Вел он жизнь праздную, мягко сказано, ни в чем себе не отказывал. Его развлечения находились за гранью человеческих потребностей. Их даже нельзя было назвать «основным инстинктом».

А под утро ему снился взгляд. Из синевы небес взирали на него огромные скорбные глаза, они смотрели в его душу. Так в глубину дальней пещеры вдруг проникает непрошеный солнечный лучик, постепенно вытесняя тьму светом, да только свет этот был для Жан-Жака невыносим. Точно его раздели и выпотрошили. Нет, не так, как это делал он сам с кем-либо. Теперь он делал это сам с собой. Взгляд с небес безмолвно и неотвратимо вопрошал: «Как же ты можешь жить с таким грузом, как? Как ты можешь спать, есть, дышать? Посмотри в глубь себя, может, там осталось хоть что-нибудь человеческое?»

Островок света неумолимо разрастался, заполняя нестерпимым сиянием самые стыдные и страшные закоулки его сознания, вытаскивая наружу то, что он хотел бы спрятать, скрыть навсегда от самого себя, и этот свет выжигал его, точно он лишился век.

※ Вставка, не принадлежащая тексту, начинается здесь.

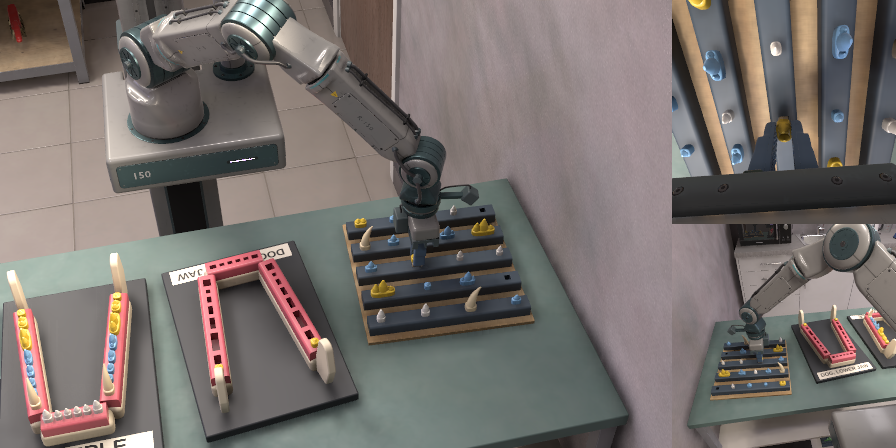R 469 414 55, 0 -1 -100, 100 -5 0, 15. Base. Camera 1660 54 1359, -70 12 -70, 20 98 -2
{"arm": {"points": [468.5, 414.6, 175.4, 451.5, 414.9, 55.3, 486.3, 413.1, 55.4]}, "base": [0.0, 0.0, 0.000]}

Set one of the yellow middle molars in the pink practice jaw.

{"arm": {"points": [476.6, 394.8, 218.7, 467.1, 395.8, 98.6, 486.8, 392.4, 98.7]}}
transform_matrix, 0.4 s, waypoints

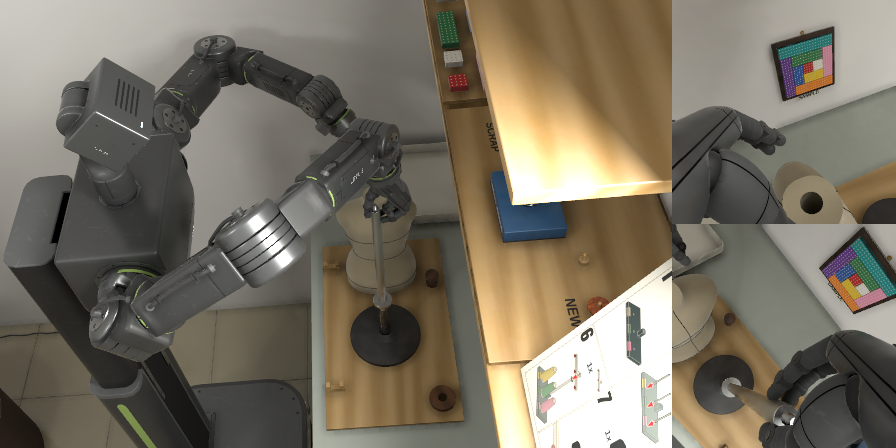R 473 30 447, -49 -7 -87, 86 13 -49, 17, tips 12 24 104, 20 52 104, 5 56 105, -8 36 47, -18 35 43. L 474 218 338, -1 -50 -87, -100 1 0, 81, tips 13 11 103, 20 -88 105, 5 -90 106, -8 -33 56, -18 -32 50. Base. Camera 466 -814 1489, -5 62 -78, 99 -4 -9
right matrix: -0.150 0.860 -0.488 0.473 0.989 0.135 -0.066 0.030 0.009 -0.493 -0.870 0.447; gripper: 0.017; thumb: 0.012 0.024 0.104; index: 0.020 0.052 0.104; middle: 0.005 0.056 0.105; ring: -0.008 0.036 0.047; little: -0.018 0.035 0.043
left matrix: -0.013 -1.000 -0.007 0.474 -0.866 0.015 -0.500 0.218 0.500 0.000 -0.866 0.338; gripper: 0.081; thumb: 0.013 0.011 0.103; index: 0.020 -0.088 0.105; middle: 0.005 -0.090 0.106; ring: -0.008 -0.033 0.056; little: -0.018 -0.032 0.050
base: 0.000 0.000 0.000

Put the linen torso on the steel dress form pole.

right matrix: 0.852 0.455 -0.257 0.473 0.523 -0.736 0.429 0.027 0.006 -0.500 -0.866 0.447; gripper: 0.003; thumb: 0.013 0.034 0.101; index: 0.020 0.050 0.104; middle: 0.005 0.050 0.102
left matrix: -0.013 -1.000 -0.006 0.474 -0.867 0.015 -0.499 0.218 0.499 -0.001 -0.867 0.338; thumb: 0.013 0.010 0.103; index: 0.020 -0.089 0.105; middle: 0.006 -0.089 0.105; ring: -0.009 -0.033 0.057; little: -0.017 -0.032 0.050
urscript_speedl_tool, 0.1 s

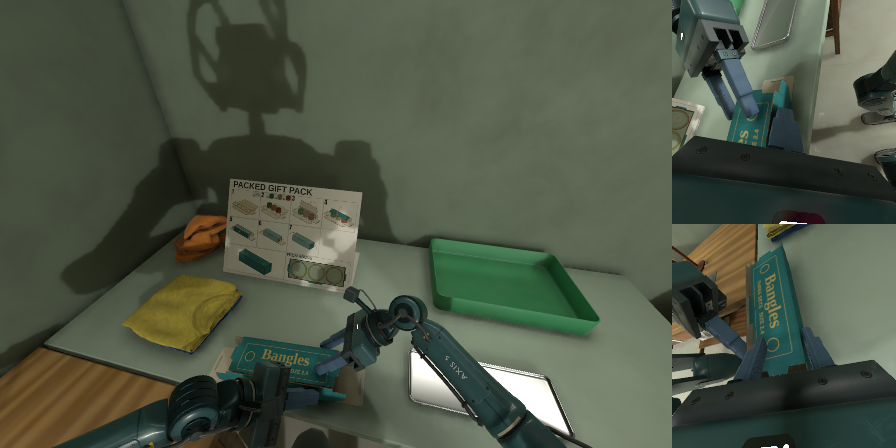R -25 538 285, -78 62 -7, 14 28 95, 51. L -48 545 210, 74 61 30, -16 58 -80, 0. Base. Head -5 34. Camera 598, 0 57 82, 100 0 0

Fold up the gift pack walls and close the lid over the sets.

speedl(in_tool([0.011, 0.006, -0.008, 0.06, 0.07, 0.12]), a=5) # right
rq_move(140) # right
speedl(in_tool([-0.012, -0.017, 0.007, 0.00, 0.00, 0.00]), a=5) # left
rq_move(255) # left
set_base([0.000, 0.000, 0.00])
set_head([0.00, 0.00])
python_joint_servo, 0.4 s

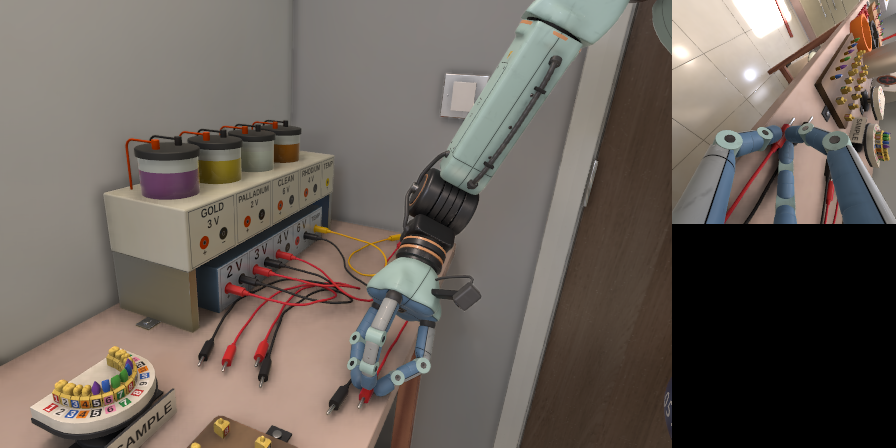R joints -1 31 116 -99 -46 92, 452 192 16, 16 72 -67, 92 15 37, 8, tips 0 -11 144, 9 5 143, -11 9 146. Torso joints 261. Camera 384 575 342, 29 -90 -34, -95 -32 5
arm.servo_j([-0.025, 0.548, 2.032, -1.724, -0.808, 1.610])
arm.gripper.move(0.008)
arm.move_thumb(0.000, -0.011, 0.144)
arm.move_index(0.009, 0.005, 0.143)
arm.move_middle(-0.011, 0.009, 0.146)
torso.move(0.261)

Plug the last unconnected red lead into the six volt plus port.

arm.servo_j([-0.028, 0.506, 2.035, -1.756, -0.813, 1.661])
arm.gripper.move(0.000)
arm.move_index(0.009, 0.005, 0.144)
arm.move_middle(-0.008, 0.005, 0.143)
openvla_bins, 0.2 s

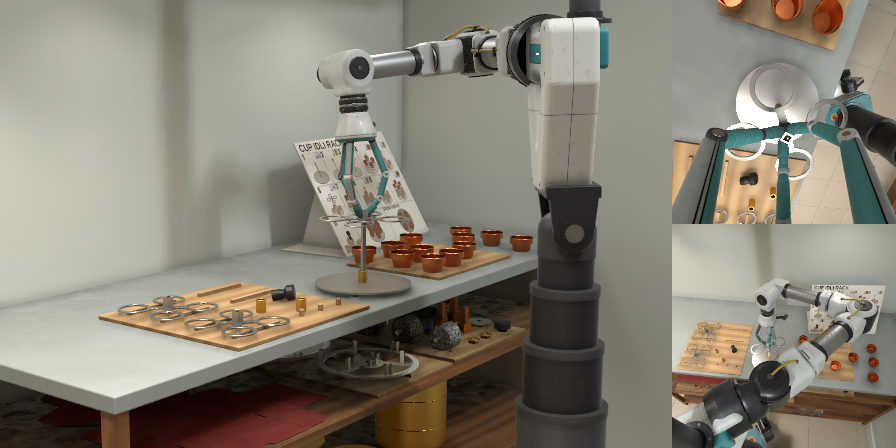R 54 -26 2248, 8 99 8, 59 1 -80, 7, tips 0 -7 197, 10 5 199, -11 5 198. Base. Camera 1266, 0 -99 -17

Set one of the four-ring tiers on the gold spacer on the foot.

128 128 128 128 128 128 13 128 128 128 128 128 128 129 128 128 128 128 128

Жан-Жак просыпался от собственных рыданий и обнаруживал, что постель его смята, подушка влажна от пота и слез, простыня на полу, и долго был не в силах выровнять дыхание и принять тот невыносимый факт, что он проснулся.

Но и на следующую ночь, и все ночи раз за разом приходили воспоминания, безжалостно отшвыривающие его на несколько столетий назад.

Вместе с Жан-Жаком де Бизанкуром мы, выражаясь высокопарным слогом, вынуждены, любезный наш читатель, пришпорить скакуна повествования, чтобы он то переносил нас в далекий четырнадцатый век, где и началась наша полная ужасающих событий история, то возвращал в наши дни.

А как прекрасно, даже мило все начиналось…

1316 год, Франция, графство Блуа. Яркое солнце просачивается сквозь резные листья виноградников, пасутся белые козочки. Пастораль.

Беспрестанные войны, обилие нищих бродяг, желающих легкой наживы разбойничков, поток беженцев. Суровая действительность.

Ги было шестнадцать, и был он статным, ловким и здоровым. Анне-Марии только-только сровнялось четырнадцать, а выглядела она как сопливая девчонка, которой лишь в куклы играть. Но Ги де Бизанкур, изволите ли, разглядел в девице Богарне и трогательную нежность, и доброту, и даже не постеснялся сказать отцу, что видит в ней печать богоизбранности.